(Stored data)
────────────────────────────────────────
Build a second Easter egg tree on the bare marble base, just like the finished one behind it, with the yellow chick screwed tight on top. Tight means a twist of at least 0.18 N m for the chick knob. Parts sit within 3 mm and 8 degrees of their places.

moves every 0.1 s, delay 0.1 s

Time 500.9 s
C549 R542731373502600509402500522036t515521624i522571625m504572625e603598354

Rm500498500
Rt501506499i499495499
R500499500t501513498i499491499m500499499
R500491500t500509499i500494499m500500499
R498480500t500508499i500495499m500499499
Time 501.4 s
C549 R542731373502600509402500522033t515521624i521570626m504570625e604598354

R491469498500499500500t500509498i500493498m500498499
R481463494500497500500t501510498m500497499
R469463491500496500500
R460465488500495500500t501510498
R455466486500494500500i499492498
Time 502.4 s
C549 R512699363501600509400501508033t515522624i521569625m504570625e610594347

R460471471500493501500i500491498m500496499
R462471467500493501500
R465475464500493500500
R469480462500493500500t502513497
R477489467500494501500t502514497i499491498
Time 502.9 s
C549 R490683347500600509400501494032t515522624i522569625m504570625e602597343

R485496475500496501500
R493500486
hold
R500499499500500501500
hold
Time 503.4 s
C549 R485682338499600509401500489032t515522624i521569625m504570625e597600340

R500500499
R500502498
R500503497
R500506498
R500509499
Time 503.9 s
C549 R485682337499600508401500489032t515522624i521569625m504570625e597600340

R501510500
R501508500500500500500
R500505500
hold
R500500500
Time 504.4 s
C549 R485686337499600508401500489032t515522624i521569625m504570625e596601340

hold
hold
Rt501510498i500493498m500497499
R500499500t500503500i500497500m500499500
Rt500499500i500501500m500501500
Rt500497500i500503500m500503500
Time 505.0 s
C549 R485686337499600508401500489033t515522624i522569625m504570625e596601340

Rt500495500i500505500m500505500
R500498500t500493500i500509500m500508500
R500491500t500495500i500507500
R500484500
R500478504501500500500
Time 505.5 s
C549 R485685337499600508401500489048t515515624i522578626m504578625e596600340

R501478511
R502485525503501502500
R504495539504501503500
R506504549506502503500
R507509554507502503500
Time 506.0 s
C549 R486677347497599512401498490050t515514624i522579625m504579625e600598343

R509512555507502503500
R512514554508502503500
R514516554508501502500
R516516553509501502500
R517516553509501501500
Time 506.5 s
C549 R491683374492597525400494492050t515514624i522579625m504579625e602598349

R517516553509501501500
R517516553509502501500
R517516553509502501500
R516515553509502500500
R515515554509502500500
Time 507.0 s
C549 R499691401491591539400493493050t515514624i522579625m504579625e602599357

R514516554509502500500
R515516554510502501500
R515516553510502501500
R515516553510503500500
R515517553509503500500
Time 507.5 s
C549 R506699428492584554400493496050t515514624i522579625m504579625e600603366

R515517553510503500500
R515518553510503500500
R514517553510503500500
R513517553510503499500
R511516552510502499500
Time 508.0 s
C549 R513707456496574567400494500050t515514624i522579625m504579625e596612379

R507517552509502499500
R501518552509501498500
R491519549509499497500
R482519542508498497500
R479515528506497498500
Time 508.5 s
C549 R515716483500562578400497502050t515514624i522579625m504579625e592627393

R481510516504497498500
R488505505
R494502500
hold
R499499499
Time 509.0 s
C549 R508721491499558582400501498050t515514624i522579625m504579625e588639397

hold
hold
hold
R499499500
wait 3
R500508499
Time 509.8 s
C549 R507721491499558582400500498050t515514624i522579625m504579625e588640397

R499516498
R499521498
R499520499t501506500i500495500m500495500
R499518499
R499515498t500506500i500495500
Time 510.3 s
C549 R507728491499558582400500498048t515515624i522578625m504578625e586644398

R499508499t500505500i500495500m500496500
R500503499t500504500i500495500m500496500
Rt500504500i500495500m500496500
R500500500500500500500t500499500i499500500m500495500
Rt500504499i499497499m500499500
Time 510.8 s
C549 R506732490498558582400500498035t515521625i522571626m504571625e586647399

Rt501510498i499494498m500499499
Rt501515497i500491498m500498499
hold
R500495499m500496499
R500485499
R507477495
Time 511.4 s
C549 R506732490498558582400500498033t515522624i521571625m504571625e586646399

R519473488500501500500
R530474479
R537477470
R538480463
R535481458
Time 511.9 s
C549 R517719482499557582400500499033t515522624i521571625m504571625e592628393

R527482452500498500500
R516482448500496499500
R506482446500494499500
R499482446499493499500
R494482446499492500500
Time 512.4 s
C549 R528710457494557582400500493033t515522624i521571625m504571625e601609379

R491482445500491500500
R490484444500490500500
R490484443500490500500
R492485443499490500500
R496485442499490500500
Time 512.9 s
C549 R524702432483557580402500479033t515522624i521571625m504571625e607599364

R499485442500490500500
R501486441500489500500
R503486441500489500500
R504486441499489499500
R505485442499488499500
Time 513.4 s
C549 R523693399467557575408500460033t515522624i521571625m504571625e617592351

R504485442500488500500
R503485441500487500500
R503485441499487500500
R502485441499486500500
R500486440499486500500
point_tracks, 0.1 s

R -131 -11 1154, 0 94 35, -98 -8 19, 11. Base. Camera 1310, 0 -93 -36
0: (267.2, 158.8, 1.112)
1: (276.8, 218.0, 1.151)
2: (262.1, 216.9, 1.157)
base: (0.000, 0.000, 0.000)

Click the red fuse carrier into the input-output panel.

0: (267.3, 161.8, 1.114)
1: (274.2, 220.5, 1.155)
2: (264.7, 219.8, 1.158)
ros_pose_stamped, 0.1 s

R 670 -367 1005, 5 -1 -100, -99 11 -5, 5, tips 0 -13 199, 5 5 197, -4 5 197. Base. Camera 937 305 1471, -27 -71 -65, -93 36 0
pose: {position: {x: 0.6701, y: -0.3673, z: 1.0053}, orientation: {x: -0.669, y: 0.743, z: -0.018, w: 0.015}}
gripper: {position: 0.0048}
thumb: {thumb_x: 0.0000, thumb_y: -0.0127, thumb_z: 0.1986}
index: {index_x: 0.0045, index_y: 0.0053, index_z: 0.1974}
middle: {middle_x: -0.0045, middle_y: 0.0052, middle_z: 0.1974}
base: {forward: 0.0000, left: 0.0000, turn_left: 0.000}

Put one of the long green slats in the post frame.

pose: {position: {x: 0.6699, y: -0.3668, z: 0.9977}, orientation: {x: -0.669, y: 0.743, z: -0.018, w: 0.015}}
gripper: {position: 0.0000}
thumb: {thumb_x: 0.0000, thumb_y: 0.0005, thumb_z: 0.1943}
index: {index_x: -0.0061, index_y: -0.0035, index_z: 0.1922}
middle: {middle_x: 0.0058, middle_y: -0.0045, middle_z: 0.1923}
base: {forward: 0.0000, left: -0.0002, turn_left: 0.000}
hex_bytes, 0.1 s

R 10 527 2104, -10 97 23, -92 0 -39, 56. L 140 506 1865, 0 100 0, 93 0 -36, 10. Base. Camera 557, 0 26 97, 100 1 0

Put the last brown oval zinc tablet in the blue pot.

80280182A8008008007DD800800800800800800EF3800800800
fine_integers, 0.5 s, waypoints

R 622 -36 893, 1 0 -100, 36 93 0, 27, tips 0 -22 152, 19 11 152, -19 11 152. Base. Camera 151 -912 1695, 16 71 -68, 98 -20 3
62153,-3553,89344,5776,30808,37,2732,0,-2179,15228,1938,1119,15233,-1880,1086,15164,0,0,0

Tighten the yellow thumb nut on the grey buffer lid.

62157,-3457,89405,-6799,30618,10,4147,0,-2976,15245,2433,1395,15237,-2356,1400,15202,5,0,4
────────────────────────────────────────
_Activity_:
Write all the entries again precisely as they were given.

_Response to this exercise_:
Build a second Easter egg tree on the bare marble base, just like the finished one behind it, with the yellow chick screwed tight on top. Tight means a twist of at least 0.18 N m for the chick knob. Parts sit within 3 mm and 8 degrees of their places.

moves every 0.1 s, delay 0.1 s

Time 500.9 s
C549 R542731373502600509402500522036t515521624i522571625m504572625e603598354

Rm500498500
Rt501506499i499495499
R500499500t501513498i499491499m500499499
R500491500t500509499i500494499m500500499
R498480500t500508499i500495499m500499499
Time 501.4 s
C549 R542731373502600509402500522033t515521624i521570626m504570625e604598354

R491469498500499500500t500509498i500493498m500498499
R481463494500497500500t501510498m500497499
R469463491500496500500
R460465488500495500500t501510498
R455466486500494500500i499492498
Time 502.4 s
C549 R512699363501600509400501508033t515522624i521569625m504570625e610594347

R460471471500493501500i500491498m500496499
R462471467500493501500
R465475464500493500500
R469480462500493500500t502513497
R477489467500494501500t502514497i499491498
Time 502.9 s
C549 R490683347500600509400501494032t515522624i522569625m504570625e602597343

R485496475500496501500
R493500486
hold
R500499499500500501500
hold
Time 503.4 s
C549 R485682338499600509401500489032t515522624i521569625m504570625e597600340

R500500499
R500502498
R500503497
R500506498
R500509499
Time 503.9 s
C549 R485682337499600508401500489032t515522624i521569625m504570625e597600340

R501510500
R501508500500500500500
R500505500
hold
R500500500
Time 504.4 s
C549 R485686337499600508401500489032t515522624i521569625m504570625e596601340

hold
hold
Rt501510498i500493498m500497499
R500499500t500503500i500497500m500499500
Rt500499500i500501500m500501500
Rt500497500i500503500m500503500
Time 505.0 s
C549 R485686337499600508401500489033t515522624i522569625m504570625e596601340

Rt500495500i500505500m500505500
R500498500t500493500i500509500m500508500
R500491500t500495500i500507500
R500484500
R500478504501500500500
Time 505.5 s
C549 R485685337499600508401500489048t515515624i522578626m504578625e596600340

R501478511
R502485525503501502500
R504495539504501503500
R506504549506502503500
R507509554507502503500
Time 506.0 s
C549 R486677347497599512401498490050t515514624i522579625m504579625e600598343

R509512555507502503500
R512514554508502503500
R514516554508501502500
R516516553509501502500
R517516553509501501500
Time 506.5 s
C549 R491683374492597525400494492050t515514624i522579625m504579625e602598349

R517516553509501501500
R517516553509502501500
R517516553509502501500
R516515553509502500500
R515515554509502500500
Time 507.0 s
C549 R499691401491591539400493493050t515514624i522579625m504579625e602599357

R514516554509502500500
R515516554510502501500
R515516553510502501500
R515516553510503500500
R515517553509503500500
Time 507.5 s
C549 R506699428492584554400493496050t515514624i522579625m504579625e600603366

R515517553510503500500
R515518553510503500500
R514517553510503500500
R513517553510503499500
R511516552510502499500
Time 508.0 s
C549 R513707456496574567400494500050t515514624i522579625m504579625e596612379

R507517552509502499500
R501518552509501498500
R491519549509499497500
R482519542508498497500
R479515528506497498500
Time 508.5 s
C549 R515716483500562578400497502050t515514624i522579625m504579625e592627393

R481510516504497498500
R488505505
R494502500
hold
R499499499
Time 509.0 s
C549 R508721491499558582400501498050t515514624i522579625m504579625e588639397

hold
hold
hold
R499499500
wait 3
R500508499
Time 509.8 s
C549 R507721491499558582400500498050t515514624i522579625m504579625e588640397

R499516498
R499521498
R499520499t501506500i500495500m500495500
R499518499
R499515498t500506500i500495500
Time 510.3 s
C549 R507728491499558582400500498048t515515624i522578625m504578625e586644398

R499508499t500505500i500495500m500496500
R500503499t500504500i500495500m500496500
Rt500504500i500495500m500496500
R500500500500500500500t500499500i499500500m500495500
Rt500504499i499497499m500499500
Time 510.8 s
C549 R506732490498558582400500498035t515521625i522571626m504571625e586647399

Rt501510498i499494498m500499499
Rt501515497i500491498m500498499
hold
R500495499m500496499
R500485499
R507477495
Time 511.4 s
C549 R506732490498558582400500498033t515522624i521571625m504571625e586646399

R519473488500501500500
R530474479
R537477470
R538480463
R535481458
Time 511.9 s
C549 R517719482499557582400500499033t515522624i521571625m504571625e592628393

R527482452500498500500
R516482448500496499500
R506482446500494499500
R499482446499493499500
R494482446499492500500
Time 512.4 s
C549 R528710457494557582400500493033t515522624i521571625m504571625e601609379

R491482445500491500500
R490484444500490500500
R490484443500490500500
R492485443499490500500
R496485442499490500500
Time 512.9 s
C549 R524702432483557580402500479033t515522624i521571625m504571625e607599364

R499485442500490500500
R501486441500489500500
R503486441500489500500
R504486441499489499500
R505485442499488499500
Time 513.4 s
C549 R523693399467557575408500460033t515522624i521571625m504571625e617592351

R504485442500488500500
R503485441500487500500
R503485441499487500500
R502485441499486500500
R500486440499486500500
point_tracks, 0.1 s

R -131 -11 1154, 0 94 35, -98 -8 19, 11. Base. Camera 1310, 0 -93 -36
0: (267.2, 158.8, 1.112)
1: (276.8, 218.0, 1.151)
2: (262.1, 216.9, 1.157)
base: (0.000, 0.000, 0.000)

Click the red fuse carrier into the input-output panel.

0: (267.3, 161.8, 1.114)
1: (274.2, 220.5, 1.155)
2: (264.7, 219.8, 1.158)
ros_pose_stamped, 0.1 s

R 670 -367 1005, 5 -1 -100, -99 11 -5, 5, tips 0 -13 199, 5 5 197, -4 5 197. Base. Camera 937 305 1471, -27 -71 -65, -93 36 0
pose: {position: {x: 0.6701, y: -0.3673, z: 1.0053}, orientation: {x: -0.669, y: 0.743, z: -0.018, w: 0.015}}
gripper: {position: 0.0048}
thumb: {thumb_x: 0.0000, thumb_y: -0.0127, thumb_z: 0.1986}
index: {index_x: 0.0045, index_y: 0.0053, index_z: 0.1974}
middle: {middle_x: -0.0045, middle_y: 0.0052, middle_z: 0.1974}
base: {forward: 0.0000, left: 0.0000, turn_left: 0.000}

Put one of the long green slats in the post frame.

pose: {position: {x: 0.6699, y: -0.3668, z: 0.9977}, orientation: {x: -0.669, y: 0.743, z: -0.018, w: 0.015}}
gripper: {position: 0.0000}
thumb: {thumb_x: 0.0000, thumb_y: 0.0005, thumb_z: 0.1943}
index: {index_x: -0.0061, index_y: -0.0035, index_z: 0.1922}
middle: {middle_x: 0.0058, middle_y: -0.0045, middle_z: 0.1923}
base: {forward: 0.0000, left: -0.0002, turn_left: 0.000}
hex_bytes, 0.1 s

R 10 527 2104, -10 97 23, -92 0 -39, 56. L 140 506 1865, 0 100 0, 93 0 -36, 10. Base. Camera 557, 0 26 97, 100 1 0

Put the last brown oval zinc tablet in the blue pot.

80280182A8008008007DD800800800800800800EF3800800800
fine_integers, 0.5 s, waypoints

R 622 -36 893, 1 0 -100, 36 93 0, 27, tips 0 -22 152, 19 11 152, -19 11 152. Base. Camera 151 -912 1695, 16 71 -68, 98 -20 3
62153,-3553,89344,5776,30808,37,2732,0,-2179,15228,1938,1119,15233,-1880,1086,15164,0,0,0

Tighten the yellow thumb nut on the grey buffer lid.

62157,-3457,89405,-6799,30618,10,4147,0,-2976,15245,2433,1395,15237,-2356,1400,15202,5,0,4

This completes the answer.